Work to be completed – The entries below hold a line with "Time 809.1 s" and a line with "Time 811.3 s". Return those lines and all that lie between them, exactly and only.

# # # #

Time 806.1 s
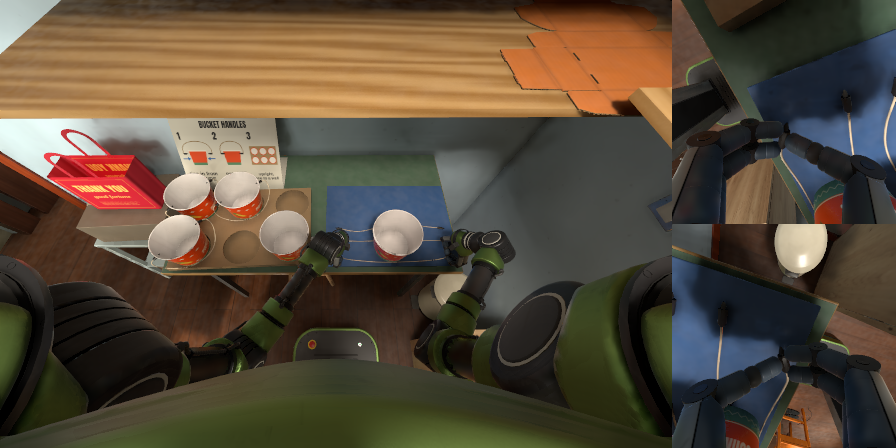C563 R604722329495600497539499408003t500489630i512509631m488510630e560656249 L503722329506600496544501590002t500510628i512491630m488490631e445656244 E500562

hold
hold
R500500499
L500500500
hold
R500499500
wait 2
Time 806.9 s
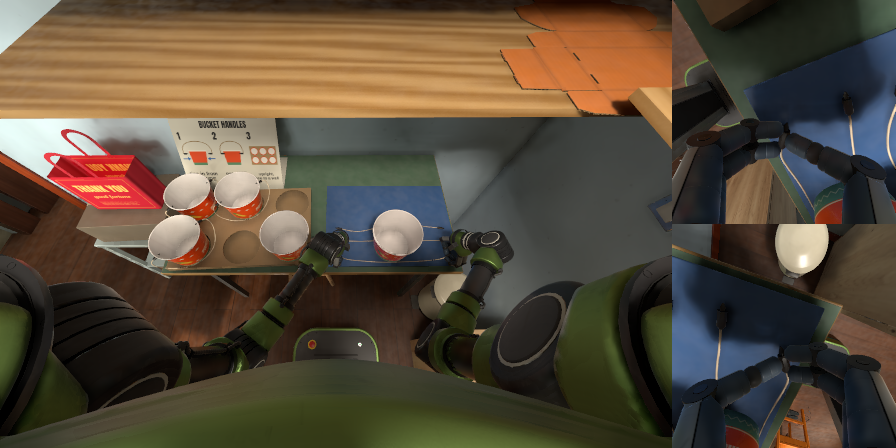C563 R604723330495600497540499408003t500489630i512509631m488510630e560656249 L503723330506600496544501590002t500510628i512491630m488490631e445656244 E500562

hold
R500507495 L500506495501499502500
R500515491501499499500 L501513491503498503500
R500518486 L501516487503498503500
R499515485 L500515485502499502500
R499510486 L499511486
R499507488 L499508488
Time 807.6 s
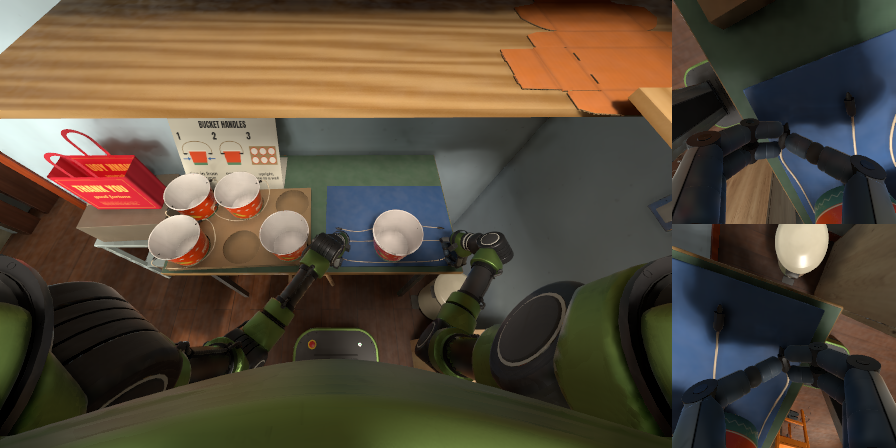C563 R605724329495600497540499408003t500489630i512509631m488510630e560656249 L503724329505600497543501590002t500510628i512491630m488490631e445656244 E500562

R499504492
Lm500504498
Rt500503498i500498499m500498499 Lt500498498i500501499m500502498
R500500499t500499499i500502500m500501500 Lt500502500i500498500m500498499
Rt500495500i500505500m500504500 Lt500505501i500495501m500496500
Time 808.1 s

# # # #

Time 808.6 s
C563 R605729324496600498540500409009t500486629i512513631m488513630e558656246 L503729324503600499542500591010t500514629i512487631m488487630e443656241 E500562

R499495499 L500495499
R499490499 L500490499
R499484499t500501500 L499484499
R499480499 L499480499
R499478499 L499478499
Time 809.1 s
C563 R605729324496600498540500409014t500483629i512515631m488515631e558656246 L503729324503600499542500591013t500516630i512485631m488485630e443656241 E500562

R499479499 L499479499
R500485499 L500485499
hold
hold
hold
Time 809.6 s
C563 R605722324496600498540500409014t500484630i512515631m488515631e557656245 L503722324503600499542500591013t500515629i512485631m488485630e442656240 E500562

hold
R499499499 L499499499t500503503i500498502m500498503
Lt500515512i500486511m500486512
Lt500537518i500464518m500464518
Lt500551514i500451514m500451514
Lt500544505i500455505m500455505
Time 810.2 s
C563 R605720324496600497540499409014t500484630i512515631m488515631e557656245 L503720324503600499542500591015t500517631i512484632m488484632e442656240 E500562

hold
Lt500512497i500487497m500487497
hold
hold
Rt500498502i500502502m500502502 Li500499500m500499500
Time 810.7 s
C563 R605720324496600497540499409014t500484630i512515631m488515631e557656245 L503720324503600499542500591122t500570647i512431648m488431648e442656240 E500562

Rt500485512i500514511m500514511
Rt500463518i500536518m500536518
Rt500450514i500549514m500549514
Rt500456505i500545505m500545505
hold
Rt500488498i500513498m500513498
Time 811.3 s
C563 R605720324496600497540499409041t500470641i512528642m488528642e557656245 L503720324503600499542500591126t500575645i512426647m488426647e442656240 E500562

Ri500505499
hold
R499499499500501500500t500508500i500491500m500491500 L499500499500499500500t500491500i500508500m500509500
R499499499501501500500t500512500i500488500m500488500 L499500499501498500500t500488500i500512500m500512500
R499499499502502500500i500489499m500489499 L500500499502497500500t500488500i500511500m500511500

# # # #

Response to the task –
Time 809.1 s
C563 R605729324496600498540500409014t500483629i512515631m488515631e558656246 L503729324503600499542500591013t500516630i512485631m488485630e443656241 E500562

R499479499 L499479499
R500485499 L500485499
hold
hold
hold
Time 809.6 s
C563 R605722324496600498540500409014t500484630i512515631m488515631e557656245 L503722324503600499542500591013t500515629i512485631m488485630e442656240 E500562

hold
R499499499 L499499499t500503503i500498502m500498503
Lt500515512i500486511m500486512
Lt500537518i500464518m500464518
Lt500551514i500451514m500451514
Lt500544505i500455505m500455505
Time 810.2 s
C563 R605720324496600497540499409014t500484630i512515631m488515631e557656245 L503720324503600499542500591015t500517631i512484632m488484632e442656240 E500562

hold
Lt500512497i500487497m500487497
hold
hold
Rt500498502i500502502m500502502 Li500499500m500499500
Time 810.7 s
C563 R605720324496600497540499409014t500484630i512515631m488515631e557656245 L503720324503600499542500591122t500570647i512431648m488431648e442656240 E500562

Rt500485512i500514511m500514511
Rt500463518i500536518m500536518
Rt500450514i500549514m500549514
Rt500456505i500545505m500545505
hold
Rt500488498i500513498m500513498
Time 811.3 s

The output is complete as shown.